Tsoucas et al. introduce dampened weighted least squares (DWLS)-regression (Tsoucas et al. 2019), which improves over ordinary least squares regression or 𝜈-SVR in that it attributes higher weight to rare cell types and marker genes with a low average expression level. They show that their method achieves favorable performance when estimating the abundance of infrequent cell-types.
With MOMF (Sun, Sun, and Yang 2019), Multi-Omics Matrix Factorization, models the cell type specific mean in scRNA-seq data by also accounting for the uncertainty of these cell type specific mean gene expression levels. Alternating Direction Method of Multipliers algorithm is then used to estimate the parameters in bulk RNA-seq downstream analyses.
MuSiC (Wang et al. 2019) does not pre-select marker genes but rather weights marker genes from low to high variance between subjects. It then performs non-negative least squares (NNLS)-regression to obtain cell-type estimates. To improve performance on closely related cell-types MuSiC incorporates hierarchical information from unsupervised clustering: It first deconvolves a gene expression profile into coarse cell-type clusters and subsequently uses more specific marker genes to estimate subtypes within these clusters. A recent extension of the MuSiC framework(Sosina et al., n.d.) addresses different mRNA contents of different cell-types, enabling MuSiC to generate absolute scores that can be compared both between samples and cell-types.
Scaden (Menden et al. 2020) leverages a deep neural network (DNN) for estimating cell-type proportions. Instead of explicitly building a signature matrix, the DNN implicitly learns which features are important for a certain cell type.
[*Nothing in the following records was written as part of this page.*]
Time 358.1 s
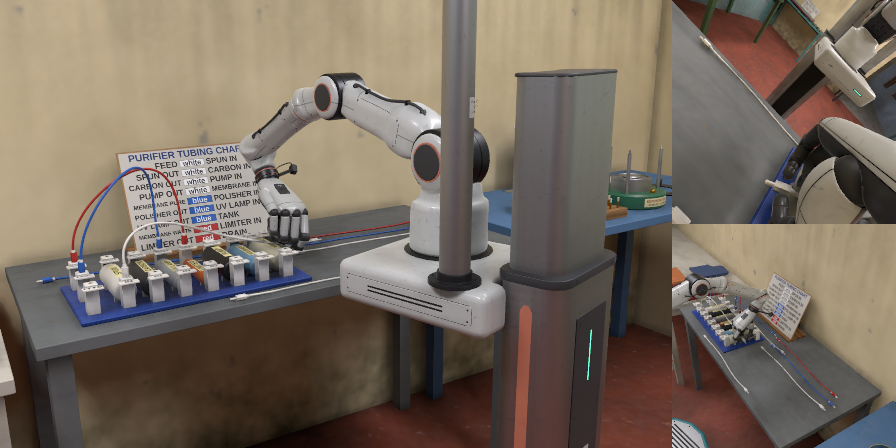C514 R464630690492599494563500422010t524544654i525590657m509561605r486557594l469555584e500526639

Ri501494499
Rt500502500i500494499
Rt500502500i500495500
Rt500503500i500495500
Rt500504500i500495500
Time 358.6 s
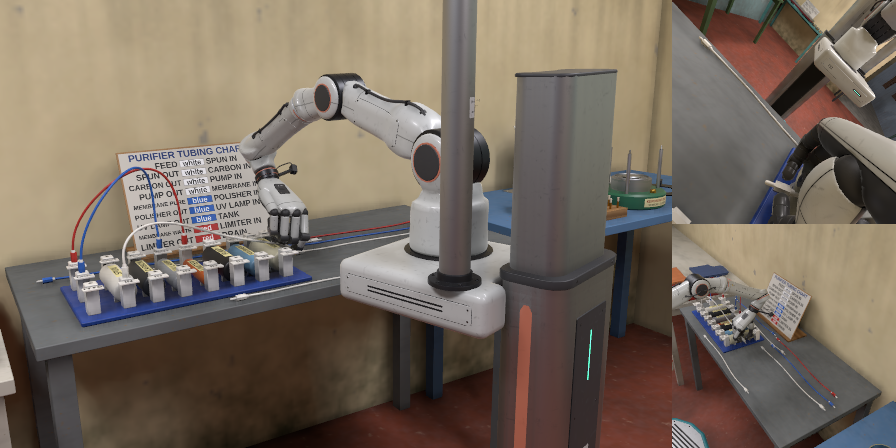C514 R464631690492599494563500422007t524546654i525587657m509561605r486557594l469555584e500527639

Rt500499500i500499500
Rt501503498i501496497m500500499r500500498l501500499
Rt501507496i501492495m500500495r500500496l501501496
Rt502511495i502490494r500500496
The DNN is trained by simulating bulk RNA-seq samples with known cell-type proportions from scRNA-seq datasets. To increase robustness, the training process allows to flexibly integrate multiple scRNA-seq datasets and, optionally, bulk RNA-seq samples with “gold standard” measurements such as FACS.
SCDC (Dong et al. 2020) is an extension to the MuSiC framework(Wang et al., 2019). It adds an additional scaling step to down-weight the impact of aberrant genes on the prediction and a filtering strategy for misclassified cells and doublets. Most importantly, it adds an Ensemble layer allowing for a combined prediction on multiple, independent scRNA-seq datasets. The latter implicitly addresses batch effects between datasets and has been shown to improve robustness and overall performance.